Click http://www.emdgroup.com/disclaimer to access the German, French, 
Spanish and Portuguese versions of this disclaimer.

Re: solrcloud replicas not in sync

Posted by Erick Erickson <er...@gmail.com>.

This is all quite strange. Optimize (BTW, it's rarely
necessary/desirable on an index that changes, despite its name)
shouldn't matter here. CDCR forwards the raw documents to the target
cluster.

Ample time indeed. With a soft commit of 15 seconds, that's your
window (with some slop for how long CDCR takes).

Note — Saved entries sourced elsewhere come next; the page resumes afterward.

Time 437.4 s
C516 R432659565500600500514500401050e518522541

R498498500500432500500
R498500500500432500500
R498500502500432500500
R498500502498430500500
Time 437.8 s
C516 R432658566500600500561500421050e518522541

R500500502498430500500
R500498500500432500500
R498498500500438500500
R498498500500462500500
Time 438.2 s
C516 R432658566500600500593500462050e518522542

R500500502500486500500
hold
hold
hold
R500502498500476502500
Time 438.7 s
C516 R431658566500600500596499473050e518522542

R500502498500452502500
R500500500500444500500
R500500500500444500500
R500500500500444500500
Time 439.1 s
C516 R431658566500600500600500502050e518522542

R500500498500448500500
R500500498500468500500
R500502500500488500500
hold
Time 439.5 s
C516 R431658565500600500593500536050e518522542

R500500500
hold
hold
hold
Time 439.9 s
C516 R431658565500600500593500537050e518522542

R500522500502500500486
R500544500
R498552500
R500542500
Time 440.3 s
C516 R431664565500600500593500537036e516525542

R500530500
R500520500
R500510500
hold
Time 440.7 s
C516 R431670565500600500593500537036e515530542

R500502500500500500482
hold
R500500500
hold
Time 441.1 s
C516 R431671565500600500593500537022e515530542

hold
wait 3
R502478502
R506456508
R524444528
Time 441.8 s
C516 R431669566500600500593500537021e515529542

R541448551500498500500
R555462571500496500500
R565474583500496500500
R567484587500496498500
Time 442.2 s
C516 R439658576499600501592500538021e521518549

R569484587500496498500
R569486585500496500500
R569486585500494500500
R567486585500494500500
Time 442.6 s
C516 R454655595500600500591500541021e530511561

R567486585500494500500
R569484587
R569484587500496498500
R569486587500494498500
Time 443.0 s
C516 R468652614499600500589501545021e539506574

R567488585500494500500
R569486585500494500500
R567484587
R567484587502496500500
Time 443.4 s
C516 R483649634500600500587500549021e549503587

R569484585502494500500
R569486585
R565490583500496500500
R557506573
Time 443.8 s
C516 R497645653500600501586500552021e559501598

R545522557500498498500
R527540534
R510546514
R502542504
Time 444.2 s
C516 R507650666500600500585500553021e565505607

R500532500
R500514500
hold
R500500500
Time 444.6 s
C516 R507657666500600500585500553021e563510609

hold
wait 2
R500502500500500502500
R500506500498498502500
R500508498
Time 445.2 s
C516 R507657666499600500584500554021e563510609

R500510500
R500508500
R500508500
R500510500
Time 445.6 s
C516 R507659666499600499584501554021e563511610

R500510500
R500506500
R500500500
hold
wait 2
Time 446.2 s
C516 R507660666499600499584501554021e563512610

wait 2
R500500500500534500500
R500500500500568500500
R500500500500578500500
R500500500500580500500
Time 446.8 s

If you do a search and sort by your timestamp descending, what do you
see on the target cluster? And when you are indexing and CDCR is
running, your target cluster solr logs should show updates coming in.
Mostly checking if the data is even getting to the target cluster
here.

Also check the tlogs on the source cluster. By "check" here I just
mean "are they reasonable size", and "reasonable" should be very
small. The tlogs are the "queue" that CDCR uses to store docs before
forwarding to the target cluster, so this is just a sanity check. If
they're huge, then CDCR is not forwarding anything to the target
cluster.

It's also vaguely possible that
IgnoreCommitOptimizeUpdateProcessorFactory is interfering, if so it's
a bug and should be reported as a JIRA. If you remove that on the
target cluster, does the behavior change?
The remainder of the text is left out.